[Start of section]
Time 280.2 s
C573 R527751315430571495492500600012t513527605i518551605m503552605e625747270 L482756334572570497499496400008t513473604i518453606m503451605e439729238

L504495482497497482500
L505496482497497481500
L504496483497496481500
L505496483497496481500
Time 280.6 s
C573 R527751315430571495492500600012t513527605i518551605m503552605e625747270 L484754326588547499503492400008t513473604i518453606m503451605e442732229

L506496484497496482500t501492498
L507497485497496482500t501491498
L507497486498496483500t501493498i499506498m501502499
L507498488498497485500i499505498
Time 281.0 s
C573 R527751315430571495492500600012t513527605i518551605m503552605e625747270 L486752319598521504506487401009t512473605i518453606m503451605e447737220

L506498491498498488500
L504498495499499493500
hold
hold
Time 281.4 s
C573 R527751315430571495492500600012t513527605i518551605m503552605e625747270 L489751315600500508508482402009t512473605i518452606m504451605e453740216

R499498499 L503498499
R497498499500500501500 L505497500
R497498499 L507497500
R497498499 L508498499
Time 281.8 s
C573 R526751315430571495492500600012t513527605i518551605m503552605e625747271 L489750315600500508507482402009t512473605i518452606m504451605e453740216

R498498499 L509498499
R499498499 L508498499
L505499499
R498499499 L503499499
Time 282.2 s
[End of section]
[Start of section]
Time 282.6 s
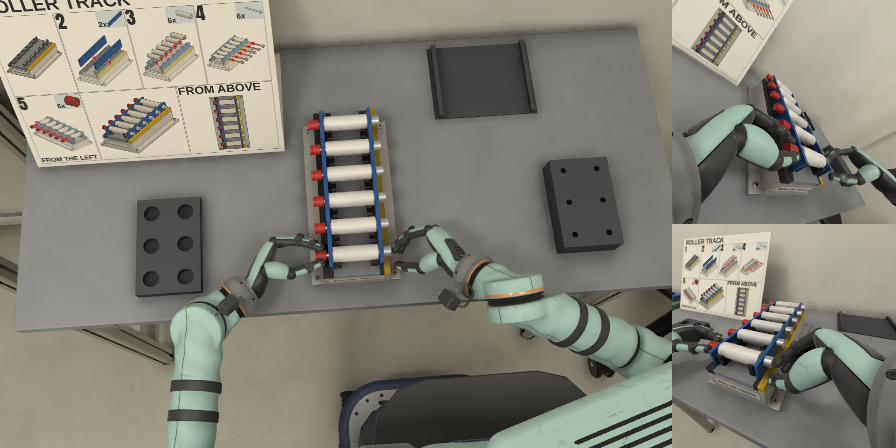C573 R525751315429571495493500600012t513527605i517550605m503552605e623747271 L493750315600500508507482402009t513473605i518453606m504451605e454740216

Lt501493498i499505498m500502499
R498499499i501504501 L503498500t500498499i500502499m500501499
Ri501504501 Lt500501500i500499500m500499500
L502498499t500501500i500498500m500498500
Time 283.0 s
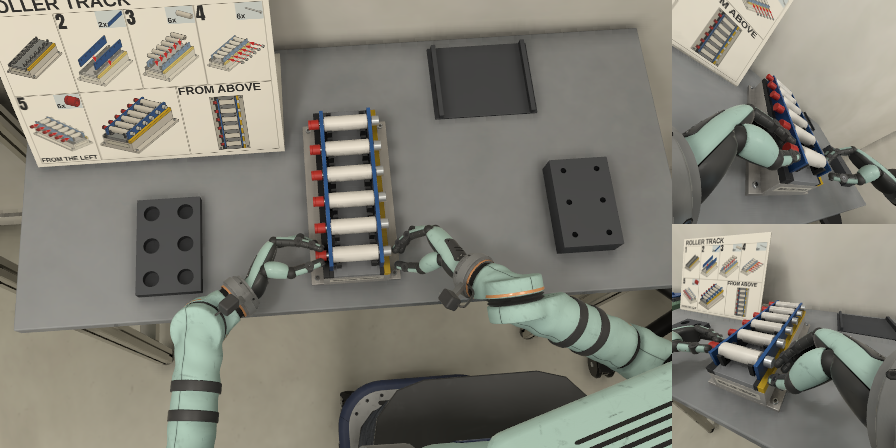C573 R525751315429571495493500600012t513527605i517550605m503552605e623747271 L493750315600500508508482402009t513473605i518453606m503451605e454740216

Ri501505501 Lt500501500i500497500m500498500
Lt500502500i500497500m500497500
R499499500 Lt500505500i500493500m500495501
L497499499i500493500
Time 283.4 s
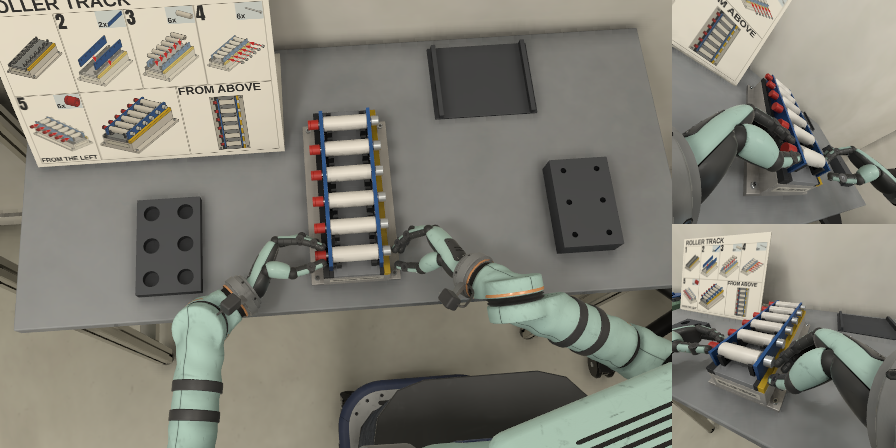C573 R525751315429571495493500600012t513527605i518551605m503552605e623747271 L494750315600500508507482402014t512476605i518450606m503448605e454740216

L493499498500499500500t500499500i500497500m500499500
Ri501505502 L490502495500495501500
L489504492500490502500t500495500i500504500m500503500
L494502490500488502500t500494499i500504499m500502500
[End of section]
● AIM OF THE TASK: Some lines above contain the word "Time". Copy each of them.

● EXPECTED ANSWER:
Time 280.2 s
Time 280.6 s
Time 281.0 s
Time 281.4 s
Time 281.8 s
Time 282.2 s
Time 282.6 s
Time 283.0 s
Time 283.4 s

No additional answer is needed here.